Seek Professional Advice. You should only work with reputable insurance agents. These are generally recommended by your CPA, attorney, or another trusted advisor. Ask your CPA to assist you in sorting through the maze of coverages and policy types.

Beware of glitz and glitter. There are many hybrid policies that offer variable coverage, variable premiums, variable returns, and various optional riders such as disability waivers, guaranteed insurability, and conversion features. The cost of these additional options can be excessive, and you shouldn’t pay for features you don’t need. I have yet to see one of my clients actually exercise one of these options. Variable coverages, premiums, and investment returns usually confuse and leave doctors disappointed down the road.
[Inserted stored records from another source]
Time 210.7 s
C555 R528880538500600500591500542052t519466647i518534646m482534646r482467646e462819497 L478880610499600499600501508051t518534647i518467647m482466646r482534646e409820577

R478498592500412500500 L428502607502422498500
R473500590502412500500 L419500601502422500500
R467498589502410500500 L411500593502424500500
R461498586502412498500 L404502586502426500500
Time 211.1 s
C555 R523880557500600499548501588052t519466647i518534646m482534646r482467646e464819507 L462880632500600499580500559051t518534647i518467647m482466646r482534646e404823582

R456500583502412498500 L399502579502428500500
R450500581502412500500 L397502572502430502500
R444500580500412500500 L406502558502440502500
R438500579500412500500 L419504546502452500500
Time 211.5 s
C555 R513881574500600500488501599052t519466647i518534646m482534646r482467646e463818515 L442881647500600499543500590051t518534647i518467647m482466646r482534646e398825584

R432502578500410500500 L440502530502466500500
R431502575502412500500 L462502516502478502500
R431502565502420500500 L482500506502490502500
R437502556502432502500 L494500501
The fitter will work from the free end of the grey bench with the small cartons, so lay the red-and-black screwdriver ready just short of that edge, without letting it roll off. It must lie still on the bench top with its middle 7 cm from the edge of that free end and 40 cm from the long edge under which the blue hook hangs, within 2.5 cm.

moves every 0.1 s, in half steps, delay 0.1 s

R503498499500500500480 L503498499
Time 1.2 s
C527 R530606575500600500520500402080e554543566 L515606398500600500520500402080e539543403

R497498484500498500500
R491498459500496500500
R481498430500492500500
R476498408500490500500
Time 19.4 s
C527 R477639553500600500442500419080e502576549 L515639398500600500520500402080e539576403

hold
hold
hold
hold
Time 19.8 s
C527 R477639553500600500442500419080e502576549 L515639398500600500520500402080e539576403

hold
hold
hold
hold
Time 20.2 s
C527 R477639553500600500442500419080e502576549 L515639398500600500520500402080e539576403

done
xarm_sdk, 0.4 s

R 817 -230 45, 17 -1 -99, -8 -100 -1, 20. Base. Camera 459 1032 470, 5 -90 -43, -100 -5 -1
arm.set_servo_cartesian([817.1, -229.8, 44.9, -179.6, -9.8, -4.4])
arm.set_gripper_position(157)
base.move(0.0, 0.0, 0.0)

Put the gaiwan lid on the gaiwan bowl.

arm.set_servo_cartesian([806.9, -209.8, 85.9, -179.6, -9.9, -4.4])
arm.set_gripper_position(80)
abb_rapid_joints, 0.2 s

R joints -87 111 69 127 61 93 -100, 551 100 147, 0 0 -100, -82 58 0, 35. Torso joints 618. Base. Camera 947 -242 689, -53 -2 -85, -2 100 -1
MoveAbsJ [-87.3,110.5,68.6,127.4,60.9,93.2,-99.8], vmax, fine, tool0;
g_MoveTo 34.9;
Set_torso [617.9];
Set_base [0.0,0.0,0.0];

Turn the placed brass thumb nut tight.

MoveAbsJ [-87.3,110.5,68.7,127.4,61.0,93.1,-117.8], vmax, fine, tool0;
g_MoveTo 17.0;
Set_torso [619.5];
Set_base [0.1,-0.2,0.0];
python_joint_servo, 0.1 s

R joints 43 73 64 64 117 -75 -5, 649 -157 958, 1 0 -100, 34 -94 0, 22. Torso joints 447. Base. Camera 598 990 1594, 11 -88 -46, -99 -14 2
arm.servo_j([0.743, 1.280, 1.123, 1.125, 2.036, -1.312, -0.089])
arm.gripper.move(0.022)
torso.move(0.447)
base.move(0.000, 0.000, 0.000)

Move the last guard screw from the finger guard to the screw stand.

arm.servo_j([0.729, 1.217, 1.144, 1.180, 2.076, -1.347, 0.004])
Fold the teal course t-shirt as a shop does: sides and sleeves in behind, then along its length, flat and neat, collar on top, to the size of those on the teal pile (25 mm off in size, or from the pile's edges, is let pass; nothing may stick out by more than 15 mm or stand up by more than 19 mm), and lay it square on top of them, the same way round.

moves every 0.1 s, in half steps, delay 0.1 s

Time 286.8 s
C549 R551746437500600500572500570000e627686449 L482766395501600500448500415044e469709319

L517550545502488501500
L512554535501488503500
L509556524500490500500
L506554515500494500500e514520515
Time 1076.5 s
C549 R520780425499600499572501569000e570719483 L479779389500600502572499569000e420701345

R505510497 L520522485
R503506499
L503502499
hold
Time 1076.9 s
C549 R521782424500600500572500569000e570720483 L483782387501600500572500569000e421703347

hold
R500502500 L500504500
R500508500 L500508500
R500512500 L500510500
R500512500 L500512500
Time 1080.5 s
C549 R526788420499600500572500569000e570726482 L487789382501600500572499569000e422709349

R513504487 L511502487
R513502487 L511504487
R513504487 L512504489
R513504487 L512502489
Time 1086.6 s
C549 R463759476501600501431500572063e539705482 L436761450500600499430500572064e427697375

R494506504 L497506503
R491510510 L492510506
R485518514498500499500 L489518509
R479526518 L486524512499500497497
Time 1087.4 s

As an example, I have yet to see a ‘universal life’ policy that ever panned out as originally illustrated in the sales pitch.

Comparison shop. Don’t settle for one quote from one insurance company. Shop around and compare prices from several companies, but be sure you are comparing similar policies with similar coverages and benefits. Prices can vary substantially, depending on each company’s internal pricing strategies.

Check on the company’s financial strength. All insurance companies are rated by the major rating companies, including A.M. Best, Moody’s, and Standard & Poor’s. The ratings reflect the company’s ability to meet its obligations and are a good yardstick measurement of financial security. These ratings can be found in public libraries and on the Internet.

Re-evaluate your insurance needs. With the help of your agent and CPA, you should periodically re-evaluate your insurance needs. Your group practice situation and, accordingly, its needs will change as will insurance costs. It may be surprising, but your insurance costs may actually decrease over time.